Drucilla Tigner, a policy and advocacy strategist at the American Civil Liberties Union of Texas, said the new law is “the most extreme abortion ban in the country.”
“Not only does this ban violate more than half a century of Supreme Court case law, it paves the way for anti-choice extremists to use our court system to go after anyone who performs abortions or considers supporting a person that has one,” Tigner said in a statement. “But make no mistake, abortion is both legal in Texas and supported by the majority of Texans. The governor’s swipe of a pen can’t change the Constitution.”
Sen.
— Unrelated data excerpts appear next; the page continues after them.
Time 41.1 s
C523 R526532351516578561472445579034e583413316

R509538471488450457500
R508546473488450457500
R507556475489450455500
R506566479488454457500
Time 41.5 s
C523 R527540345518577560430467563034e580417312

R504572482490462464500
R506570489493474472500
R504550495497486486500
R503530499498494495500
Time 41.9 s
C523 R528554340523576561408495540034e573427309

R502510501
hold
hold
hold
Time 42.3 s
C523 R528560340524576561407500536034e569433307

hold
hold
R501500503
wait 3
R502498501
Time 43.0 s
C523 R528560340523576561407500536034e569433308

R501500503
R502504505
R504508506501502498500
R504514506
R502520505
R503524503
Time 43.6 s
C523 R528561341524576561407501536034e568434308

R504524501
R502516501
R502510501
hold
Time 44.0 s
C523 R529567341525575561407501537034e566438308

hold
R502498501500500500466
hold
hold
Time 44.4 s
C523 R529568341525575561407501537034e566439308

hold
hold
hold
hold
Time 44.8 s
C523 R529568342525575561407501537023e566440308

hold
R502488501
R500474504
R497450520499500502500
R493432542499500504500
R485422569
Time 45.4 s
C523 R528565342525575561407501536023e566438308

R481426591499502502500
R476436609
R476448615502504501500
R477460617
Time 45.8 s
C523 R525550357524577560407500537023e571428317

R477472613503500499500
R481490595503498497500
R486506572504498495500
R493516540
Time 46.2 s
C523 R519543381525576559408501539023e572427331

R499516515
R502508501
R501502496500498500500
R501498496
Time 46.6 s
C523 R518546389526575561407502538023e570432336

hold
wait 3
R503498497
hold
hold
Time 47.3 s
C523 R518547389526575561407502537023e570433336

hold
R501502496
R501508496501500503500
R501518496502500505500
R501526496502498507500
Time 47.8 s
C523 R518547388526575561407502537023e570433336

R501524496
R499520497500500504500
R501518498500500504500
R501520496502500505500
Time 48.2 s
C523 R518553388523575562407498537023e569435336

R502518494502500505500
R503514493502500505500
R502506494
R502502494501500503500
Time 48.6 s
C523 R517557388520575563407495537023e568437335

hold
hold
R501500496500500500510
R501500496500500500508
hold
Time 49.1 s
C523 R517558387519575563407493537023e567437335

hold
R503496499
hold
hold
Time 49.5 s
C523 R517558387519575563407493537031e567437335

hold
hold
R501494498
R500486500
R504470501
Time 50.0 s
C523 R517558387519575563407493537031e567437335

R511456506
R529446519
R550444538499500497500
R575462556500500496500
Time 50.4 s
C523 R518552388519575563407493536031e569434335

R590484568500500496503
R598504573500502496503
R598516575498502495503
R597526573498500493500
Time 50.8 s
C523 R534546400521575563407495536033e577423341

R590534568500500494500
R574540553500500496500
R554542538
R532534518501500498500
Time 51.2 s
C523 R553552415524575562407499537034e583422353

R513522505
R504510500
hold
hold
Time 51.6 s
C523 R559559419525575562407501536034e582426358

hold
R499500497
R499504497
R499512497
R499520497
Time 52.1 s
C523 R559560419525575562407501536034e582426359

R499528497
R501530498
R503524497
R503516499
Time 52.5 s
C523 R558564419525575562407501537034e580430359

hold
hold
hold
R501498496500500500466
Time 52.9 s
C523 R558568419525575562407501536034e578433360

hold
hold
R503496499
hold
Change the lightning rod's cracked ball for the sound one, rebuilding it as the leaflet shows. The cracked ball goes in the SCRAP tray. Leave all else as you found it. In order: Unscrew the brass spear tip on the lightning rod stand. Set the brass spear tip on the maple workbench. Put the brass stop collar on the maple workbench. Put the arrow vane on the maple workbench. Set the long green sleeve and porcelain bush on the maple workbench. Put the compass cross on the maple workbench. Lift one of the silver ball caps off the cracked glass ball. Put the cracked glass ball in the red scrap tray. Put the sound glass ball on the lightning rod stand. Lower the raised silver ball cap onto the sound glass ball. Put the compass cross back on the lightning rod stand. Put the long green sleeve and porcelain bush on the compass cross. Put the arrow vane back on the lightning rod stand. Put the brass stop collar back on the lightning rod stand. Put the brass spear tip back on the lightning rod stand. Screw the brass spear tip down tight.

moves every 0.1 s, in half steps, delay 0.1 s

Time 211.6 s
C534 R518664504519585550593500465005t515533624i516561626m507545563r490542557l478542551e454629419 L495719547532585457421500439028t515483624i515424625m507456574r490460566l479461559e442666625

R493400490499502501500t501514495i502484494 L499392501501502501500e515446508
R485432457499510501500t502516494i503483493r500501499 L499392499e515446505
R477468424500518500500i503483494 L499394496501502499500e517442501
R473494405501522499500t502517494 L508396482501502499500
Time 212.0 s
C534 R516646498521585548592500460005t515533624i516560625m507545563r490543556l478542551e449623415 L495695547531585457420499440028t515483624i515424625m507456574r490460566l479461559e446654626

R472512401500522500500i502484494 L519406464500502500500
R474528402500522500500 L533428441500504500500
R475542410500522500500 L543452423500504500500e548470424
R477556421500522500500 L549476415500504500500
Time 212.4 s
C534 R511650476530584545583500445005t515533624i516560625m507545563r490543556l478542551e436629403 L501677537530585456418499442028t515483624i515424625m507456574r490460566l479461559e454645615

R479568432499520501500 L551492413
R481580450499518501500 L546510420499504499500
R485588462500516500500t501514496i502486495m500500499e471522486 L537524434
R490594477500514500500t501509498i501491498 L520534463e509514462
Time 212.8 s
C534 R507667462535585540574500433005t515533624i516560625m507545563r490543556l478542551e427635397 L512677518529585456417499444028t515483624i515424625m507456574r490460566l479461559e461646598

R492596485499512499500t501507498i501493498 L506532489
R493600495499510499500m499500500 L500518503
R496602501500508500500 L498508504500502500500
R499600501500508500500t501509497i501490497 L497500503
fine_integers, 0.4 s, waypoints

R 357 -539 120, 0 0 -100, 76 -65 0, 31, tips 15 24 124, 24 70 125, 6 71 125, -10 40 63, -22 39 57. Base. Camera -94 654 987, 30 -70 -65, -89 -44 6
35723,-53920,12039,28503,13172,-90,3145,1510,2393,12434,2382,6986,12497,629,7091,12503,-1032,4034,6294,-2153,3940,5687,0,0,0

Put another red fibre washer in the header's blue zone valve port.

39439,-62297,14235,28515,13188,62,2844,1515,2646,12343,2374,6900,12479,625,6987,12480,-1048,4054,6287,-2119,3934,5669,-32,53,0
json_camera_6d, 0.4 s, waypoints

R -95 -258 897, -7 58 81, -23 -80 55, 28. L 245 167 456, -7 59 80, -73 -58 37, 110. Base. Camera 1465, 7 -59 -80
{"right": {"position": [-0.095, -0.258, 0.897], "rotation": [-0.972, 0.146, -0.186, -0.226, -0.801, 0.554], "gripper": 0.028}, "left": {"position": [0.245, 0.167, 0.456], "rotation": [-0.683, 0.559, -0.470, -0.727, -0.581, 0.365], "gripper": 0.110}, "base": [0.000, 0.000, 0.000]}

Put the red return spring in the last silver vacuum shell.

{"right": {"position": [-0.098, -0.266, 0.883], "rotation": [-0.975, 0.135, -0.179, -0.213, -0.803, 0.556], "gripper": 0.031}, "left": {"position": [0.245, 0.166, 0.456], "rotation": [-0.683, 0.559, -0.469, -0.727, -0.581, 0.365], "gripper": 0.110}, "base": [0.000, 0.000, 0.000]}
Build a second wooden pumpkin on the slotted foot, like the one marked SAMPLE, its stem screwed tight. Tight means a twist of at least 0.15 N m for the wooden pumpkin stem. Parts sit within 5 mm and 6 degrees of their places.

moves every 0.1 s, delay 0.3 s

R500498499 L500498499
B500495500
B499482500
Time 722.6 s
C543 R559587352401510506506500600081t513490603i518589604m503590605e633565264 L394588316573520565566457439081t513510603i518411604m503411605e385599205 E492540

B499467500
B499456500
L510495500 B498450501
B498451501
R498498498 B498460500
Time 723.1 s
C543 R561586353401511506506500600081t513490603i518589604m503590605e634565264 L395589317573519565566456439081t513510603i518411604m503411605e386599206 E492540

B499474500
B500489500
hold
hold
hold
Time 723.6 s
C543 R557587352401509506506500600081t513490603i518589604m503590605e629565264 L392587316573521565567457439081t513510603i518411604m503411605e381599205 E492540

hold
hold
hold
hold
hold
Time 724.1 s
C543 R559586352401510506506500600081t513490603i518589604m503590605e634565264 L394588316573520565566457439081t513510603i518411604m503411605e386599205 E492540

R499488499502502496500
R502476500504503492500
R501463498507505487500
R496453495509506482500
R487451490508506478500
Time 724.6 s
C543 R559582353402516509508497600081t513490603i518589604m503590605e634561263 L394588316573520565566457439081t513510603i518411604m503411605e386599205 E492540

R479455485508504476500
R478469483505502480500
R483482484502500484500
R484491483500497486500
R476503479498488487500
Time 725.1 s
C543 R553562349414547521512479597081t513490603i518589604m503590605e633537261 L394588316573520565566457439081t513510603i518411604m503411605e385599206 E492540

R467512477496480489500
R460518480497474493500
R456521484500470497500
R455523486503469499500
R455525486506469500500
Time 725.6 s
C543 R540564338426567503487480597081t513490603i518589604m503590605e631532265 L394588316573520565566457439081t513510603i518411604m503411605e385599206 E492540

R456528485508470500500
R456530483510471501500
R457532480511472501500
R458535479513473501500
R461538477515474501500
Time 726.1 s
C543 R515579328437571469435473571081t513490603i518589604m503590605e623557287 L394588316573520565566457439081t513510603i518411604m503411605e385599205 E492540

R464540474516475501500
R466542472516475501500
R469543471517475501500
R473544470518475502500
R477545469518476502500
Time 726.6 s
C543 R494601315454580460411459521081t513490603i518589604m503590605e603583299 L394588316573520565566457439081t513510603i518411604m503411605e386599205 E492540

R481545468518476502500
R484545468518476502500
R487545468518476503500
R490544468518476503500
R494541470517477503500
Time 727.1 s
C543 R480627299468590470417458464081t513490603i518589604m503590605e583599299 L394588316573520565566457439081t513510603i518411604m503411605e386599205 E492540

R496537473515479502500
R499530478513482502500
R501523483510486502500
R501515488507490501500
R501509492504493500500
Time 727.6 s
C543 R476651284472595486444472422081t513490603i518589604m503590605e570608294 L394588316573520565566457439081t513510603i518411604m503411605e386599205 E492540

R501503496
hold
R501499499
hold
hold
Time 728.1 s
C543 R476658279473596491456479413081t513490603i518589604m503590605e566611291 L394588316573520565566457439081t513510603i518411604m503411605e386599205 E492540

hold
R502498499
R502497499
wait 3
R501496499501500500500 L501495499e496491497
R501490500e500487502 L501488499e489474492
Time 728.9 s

Bryan Hughes, R-Mineola, author of SB 8, said he hopes it will serve as an example for other states looking to restrict abortion.
“The Texas Heartbeat Act is the most powerful pro-life legislation in Texas history and will stand as a model for the country,” he said in a tweet.
Federal judges have blocked similar laws in other states, but proponents of the legislation in Texas are hopeful that by prohibiting public officials from enforcing the law and leaving it up to private citizens to sue violators, the law can pass legal muster.
This provision of the law has drawn intense criticism from lawyers, 400 of whom wrote a letter to lawmakers warning that the language used in the legislation is “exceptionally broad” and would create an “unprecedented” cause of action that “subverts the foundations of our judicial system.”
Legal experts have said that prohibiting enforcement of the ban by public officials will not protect the law from legal challenges.
Elizabeth Sepper, a University of Texas law professor, told the American-Statesman in March that it is “unlikely that a federal court is going to fall for this” strategy employed in the legislation.
“You can’t attempt to strip constitutional rights by requiring someone to go into state court when they face a lawsuit from another private citizen,” she said. “Federal courts would immediately say, ‘Hey, wait a second: You can’t cut off the U.S. Constitution by framing what’s really a state law as a private matter between citizens.’”
Elizabeth Nash, principal policy associate at the Guttmacher Institute, said the civil action created through the law is “uniquely cruel.”
“By allowing anyone, anywhere to sue people involved in providing or obtaining an abortion, this ban would open the floodgates for frivolous lawsuits, bury clinics under court cases and legal fees, and make it difficult for providers to remain open,” Nash said in a statement. “This ban in Texas is clearly about controlling pregnant people’s bodies and preventing them from making decisions about their lives and futures.”
Lawmakers tweaked one element of the proposal before sending it to Abbott for approval and opted to explicitly limit the civil action created through the law to violations of the ban on abortions once a fetal heartbeat can be detected. Opponents argued that the original version of the legislation could have allowed for lawsuits to be filed against abortion providers and others for violations of any abortion-related regulation.